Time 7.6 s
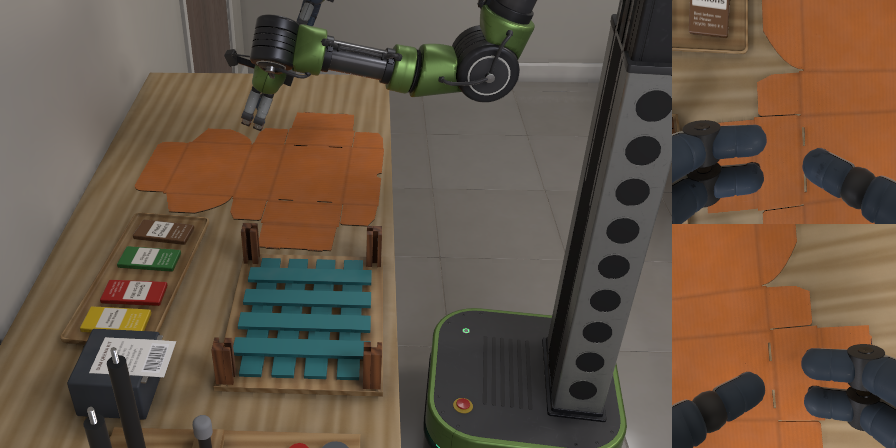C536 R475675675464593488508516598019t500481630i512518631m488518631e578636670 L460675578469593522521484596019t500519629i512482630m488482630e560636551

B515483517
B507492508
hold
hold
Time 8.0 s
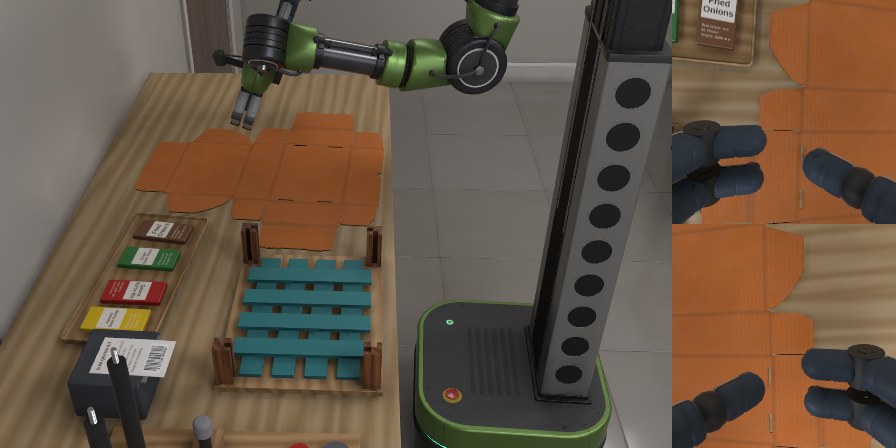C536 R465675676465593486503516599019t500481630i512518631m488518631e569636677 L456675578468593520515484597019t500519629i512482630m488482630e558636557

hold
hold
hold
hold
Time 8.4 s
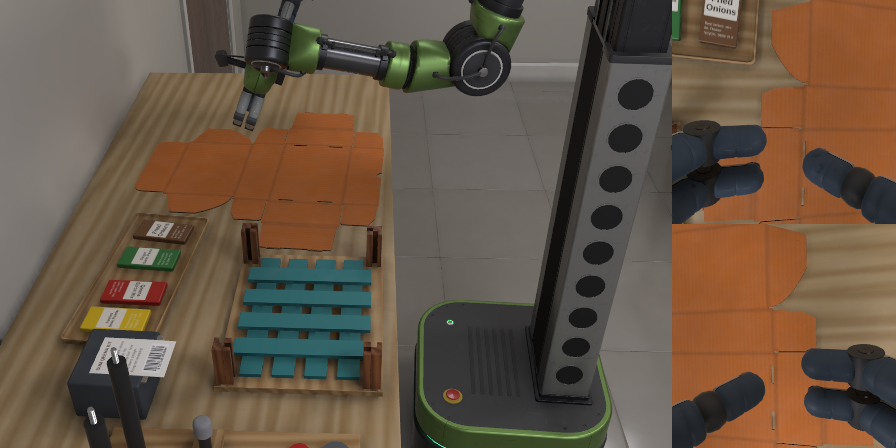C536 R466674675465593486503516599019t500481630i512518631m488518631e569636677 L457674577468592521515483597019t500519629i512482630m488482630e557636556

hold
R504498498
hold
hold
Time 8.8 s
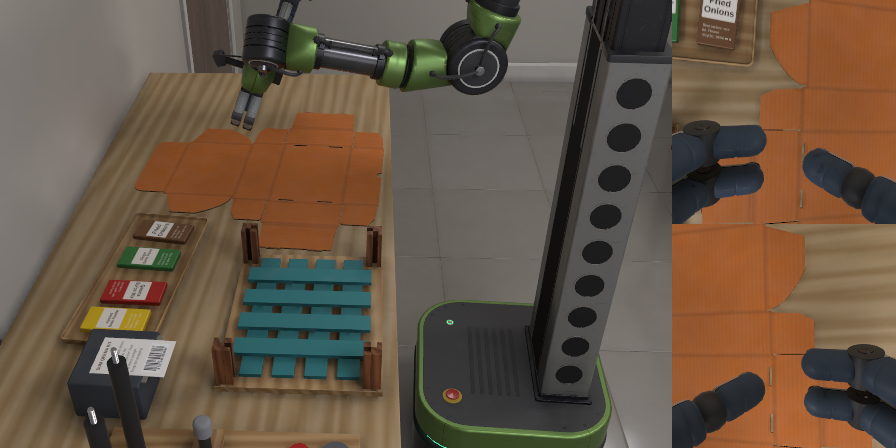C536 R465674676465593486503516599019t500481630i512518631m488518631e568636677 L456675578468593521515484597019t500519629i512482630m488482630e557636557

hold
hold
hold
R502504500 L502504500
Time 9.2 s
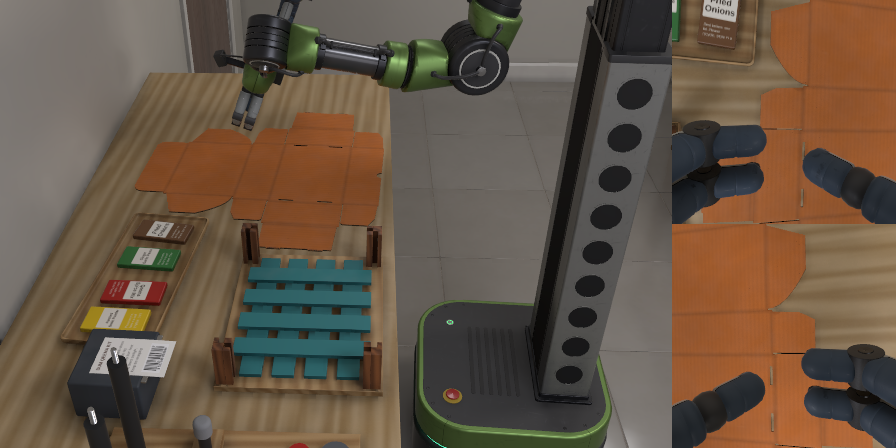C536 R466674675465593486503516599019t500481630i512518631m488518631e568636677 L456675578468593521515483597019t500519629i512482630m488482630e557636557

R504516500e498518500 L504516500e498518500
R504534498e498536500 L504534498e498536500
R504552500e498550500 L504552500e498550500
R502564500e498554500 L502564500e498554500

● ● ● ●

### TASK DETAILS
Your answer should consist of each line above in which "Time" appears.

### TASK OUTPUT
Time 7.6 s
Time 8.0 s
Time 8.4 s
Time 8.8 s
Time 9.2 s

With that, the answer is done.